3) Then 2 additional tests, where they upgrade SSSD from 1.15 to 1.16, experience problems (after having cleared the SSSD cache in TEST #2 above), and only after clearing SSSD's cache *after the upgrade* did things work properly:

   ----------------------
   TEST #3:
   I upgrade to version 1.16 of 'sssd',

   kernel: 3.10.0-862.el7.x86_64
   sssd: sssd-1.16.0-19.el7.x86_64

   Result: 
   The playbook failed with error messages: "Timeout (22s) waiting for privilege escalation prompt"

   Result time:
   real    0m23.990s
   user    0m2.247s
   sys     0m0.702s


   TEST #4: 
   With the same versions of the Kernel and sssd, I clear the contents of the '/var/lib/sss/db' directory.

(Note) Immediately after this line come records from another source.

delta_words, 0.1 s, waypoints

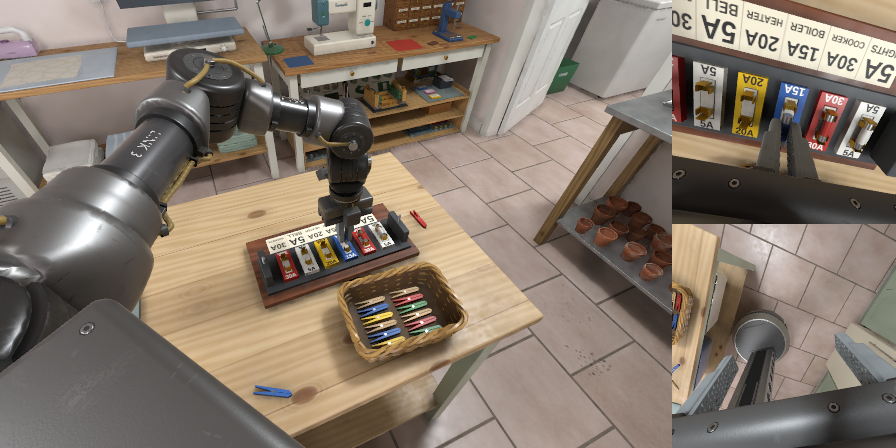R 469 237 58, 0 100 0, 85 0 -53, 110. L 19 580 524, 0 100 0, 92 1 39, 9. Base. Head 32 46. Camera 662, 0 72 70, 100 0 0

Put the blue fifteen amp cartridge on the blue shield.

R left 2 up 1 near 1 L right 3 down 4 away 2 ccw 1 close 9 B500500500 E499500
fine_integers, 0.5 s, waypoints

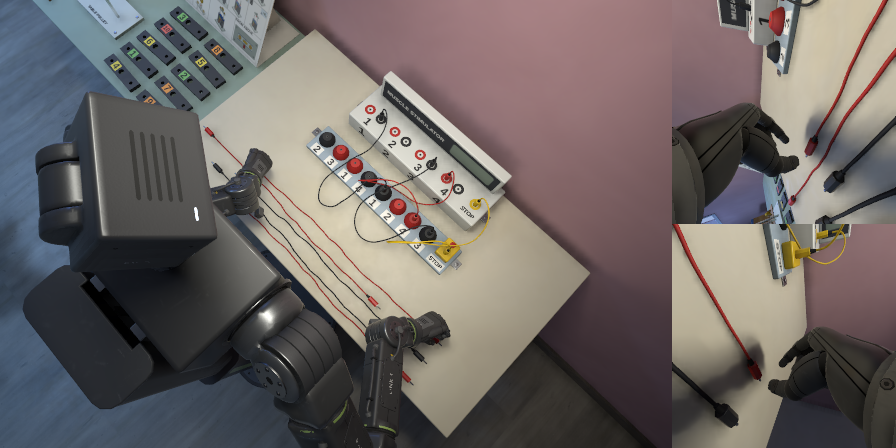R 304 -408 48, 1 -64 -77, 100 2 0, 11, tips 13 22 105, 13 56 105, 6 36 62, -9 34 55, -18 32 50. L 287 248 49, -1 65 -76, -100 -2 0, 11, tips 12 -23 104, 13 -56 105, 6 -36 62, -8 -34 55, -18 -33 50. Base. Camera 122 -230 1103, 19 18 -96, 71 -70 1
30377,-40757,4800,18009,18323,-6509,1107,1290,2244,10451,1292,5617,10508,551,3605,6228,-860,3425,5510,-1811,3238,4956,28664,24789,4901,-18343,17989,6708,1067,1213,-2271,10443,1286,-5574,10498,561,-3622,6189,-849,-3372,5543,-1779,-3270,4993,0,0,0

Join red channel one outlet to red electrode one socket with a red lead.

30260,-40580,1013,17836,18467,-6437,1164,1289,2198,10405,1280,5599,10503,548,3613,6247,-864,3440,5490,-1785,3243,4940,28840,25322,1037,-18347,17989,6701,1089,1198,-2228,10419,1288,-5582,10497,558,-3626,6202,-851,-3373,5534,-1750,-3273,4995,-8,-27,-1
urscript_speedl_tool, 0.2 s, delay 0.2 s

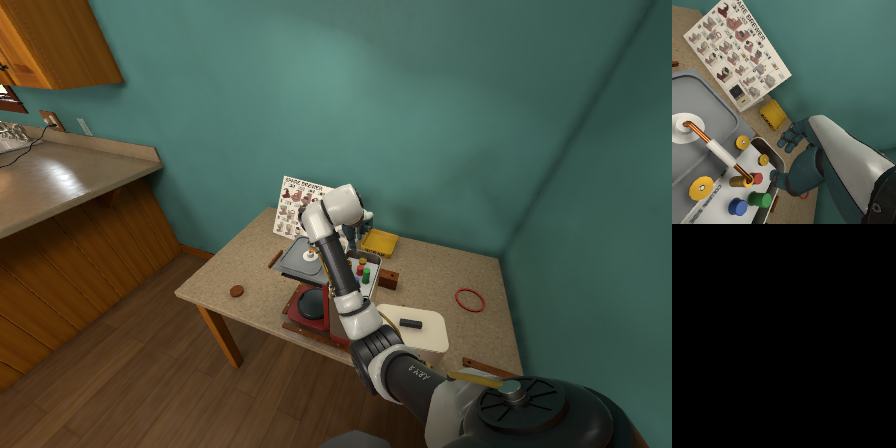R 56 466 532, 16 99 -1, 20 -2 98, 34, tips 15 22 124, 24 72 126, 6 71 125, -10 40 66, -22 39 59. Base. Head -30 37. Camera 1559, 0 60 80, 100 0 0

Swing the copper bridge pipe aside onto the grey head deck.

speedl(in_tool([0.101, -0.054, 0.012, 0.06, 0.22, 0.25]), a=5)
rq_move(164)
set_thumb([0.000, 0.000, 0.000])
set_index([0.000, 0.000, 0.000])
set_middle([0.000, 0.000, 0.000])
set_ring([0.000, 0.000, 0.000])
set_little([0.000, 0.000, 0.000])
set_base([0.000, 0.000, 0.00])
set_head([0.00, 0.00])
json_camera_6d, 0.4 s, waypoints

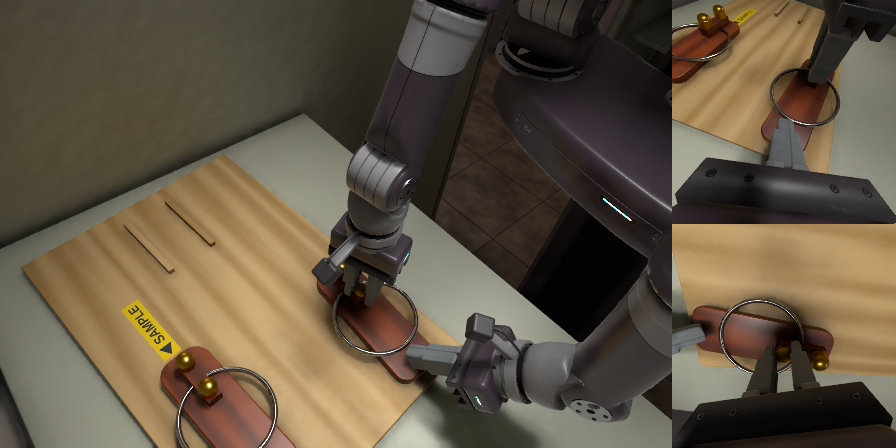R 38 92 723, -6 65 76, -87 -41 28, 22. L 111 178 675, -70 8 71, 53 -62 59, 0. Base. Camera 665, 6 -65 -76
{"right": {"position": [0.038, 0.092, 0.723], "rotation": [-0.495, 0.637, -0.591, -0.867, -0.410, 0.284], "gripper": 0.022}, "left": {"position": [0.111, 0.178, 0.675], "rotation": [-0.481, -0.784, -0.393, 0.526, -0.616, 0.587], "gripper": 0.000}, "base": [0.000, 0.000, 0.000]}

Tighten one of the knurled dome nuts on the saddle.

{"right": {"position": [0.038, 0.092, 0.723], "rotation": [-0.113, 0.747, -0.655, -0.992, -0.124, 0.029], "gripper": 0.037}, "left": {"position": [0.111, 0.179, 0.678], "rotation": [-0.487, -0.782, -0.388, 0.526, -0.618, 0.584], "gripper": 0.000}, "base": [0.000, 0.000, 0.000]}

   kernel: 3.10.0-862.el7.x86_64
   sssd: sssd-1.16.0-19.el7.x86_64

   Result: 
   The playbook complet succesfully.

   Result time:
   real    0m12.109s
   user    0m2.371s
   sys     0m0.630s
   ----------------------



4) Unfortunately, the customer has moved on after the "workaround" of clearing SSSD's cache after the upgrade and they do not have the resources to continue troubleshooting, so we do not have, and will not receive, SSSD debug logs of the failure.

Comment 5 Jakub Hrozek 2018-05-16 19:28:22 UTC

Thank you very much for clearing up the confusion.

Since the case is closed and none of our tests showed a performance regression, I think it makes sense to close the bug as WORKSFORME in a couple of days.

Comment 6 Jakub Hrozek 2018-05-23 10:54:15 UTC

Since there is no additional information to perform some kind of a post-mortem analysis, I'm going to close this bug.